Médico orienta sobre cuidados antes de cirurgias estéticas
A lipoaspiração no joelho de Luana não era primeiro procedimento médico realizado por ela. A modelo e empresária já havia feito implante de próteses de silicone nos seios e uma cirurgia corretiva no nariz. Então, ela se sentia segura e confiante com os resultados, como mostram fotos dela antes de ser levada para o centro cirúrgico, na última segunda-feira (6).
O mercado da estética cresce exponencialmente: foi avaliado em mais de 100 bilhões de dólares globalmente, segundo o relatório Aesthetic Medicine Market Size & Growth. O documento aponta que os procedimentos não cirúrgicos representam mais da metade da demanda hoje. E o Brasil é o segundo país que mais realiza essas intervenções no planeta, atrás apenas dos Estados Unidos, segundo a Sociedade Internacional de Cirurgia Plástica Estética.
As passagens pelo bisturi para a mesma finalidade seguem rumo semelhante: a Sociedade Brasileira de Cirurgia Plástica (SBCP) projeta pelo menos 2 milhões de operações em 2023. Teríamos beleza de sobra se não fossem os riscos atrelados a soluções. Complicações por procedimentos estéticos se tornam frequentes no Brasil”, comenta o cirurgião plástico Régis Milani, que nos últimos 20 anos vem atuando nos principais hospitais privados de São Paulo e em hospitais afiliados da Unifesp-EPM, ajudando no treinamento e na formação de médicos residentes em cirurgia plástica.

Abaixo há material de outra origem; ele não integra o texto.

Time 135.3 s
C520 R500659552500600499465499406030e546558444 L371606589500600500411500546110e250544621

Além de comoção, a morte da influenciadora Luana Andrade, de 29 anos despertou uma série de dúvidas sobre os cuidados que podem ser adotados para evitar complicações durante cirurgias estéticas. O professor titular da Escola de Medicina e Cirurgia da Universidade Federal do Estado do Rio de Janeiro (Unirio) e presidente da Associação Brasileira de Médicos Com Expertise em Pós-Graduação (Abramepo), Eduardo Costa Teixeira, explica que há protocolos e procedimentos adotados no pré-operatório para evitar complicações.
Fale tudo com seu médico
Segundo ele, a adoção de alguns cuidados antes da cirurgia pode ajudar a prevenir casos de embolia, mas ressalta que, ainda assim, este é um dos riscos inevitáveis. “É uma complicação que está prevista na literatura médica, por isso existem critérios para você fazer a prevenção, como exames pré-operatórios e protocolos para identificar fatores de risco que estejam presentes”, detalha. Teixeira reforça a importância de não omitir informações sobre a saúde e estilo de vida ao médico durante as consultas pré-operatórias.

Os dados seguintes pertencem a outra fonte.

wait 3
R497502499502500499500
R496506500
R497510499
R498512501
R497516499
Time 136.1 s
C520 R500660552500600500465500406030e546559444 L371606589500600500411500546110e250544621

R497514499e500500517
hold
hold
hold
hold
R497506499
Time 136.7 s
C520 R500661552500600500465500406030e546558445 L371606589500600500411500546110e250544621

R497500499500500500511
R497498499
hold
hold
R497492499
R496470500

“O tromboembolismo (formação de um coágulo dentro da veia) pode acontecer até em viagens longas, quando a pessoa fica muito tempo sentada e a circulação é prejudicada. Fatores como o tabagismo e o uso de pílulas anticoncepcionais são alguns dos fatores de risco, por isso nenhuma informação deve ser negligenciada”, conta.
Antes de qualquer cirurgia, o paciente deve se submeter a uma série de exames. “É feito um exame físico para descartar a presença de trombose e veias profundas e, se houver fatores de risco, é indicado fazer um doppler em membros inferiores para verificar que está tudo bem”, complementa.
Após a cirurgia, existem cuidados que podem ser adotados para evitar a embolia. “A profilaxia mecânica usa a deambulação precoce, ou seja, colocar o paciente para andar após o procedimento. Durante a cirurgia, isso é feito com uso de compressores pneumáticos. Há ainda, após avaliação criteriosa, a possibilidade de uso de medicação anticoagulante”, completa.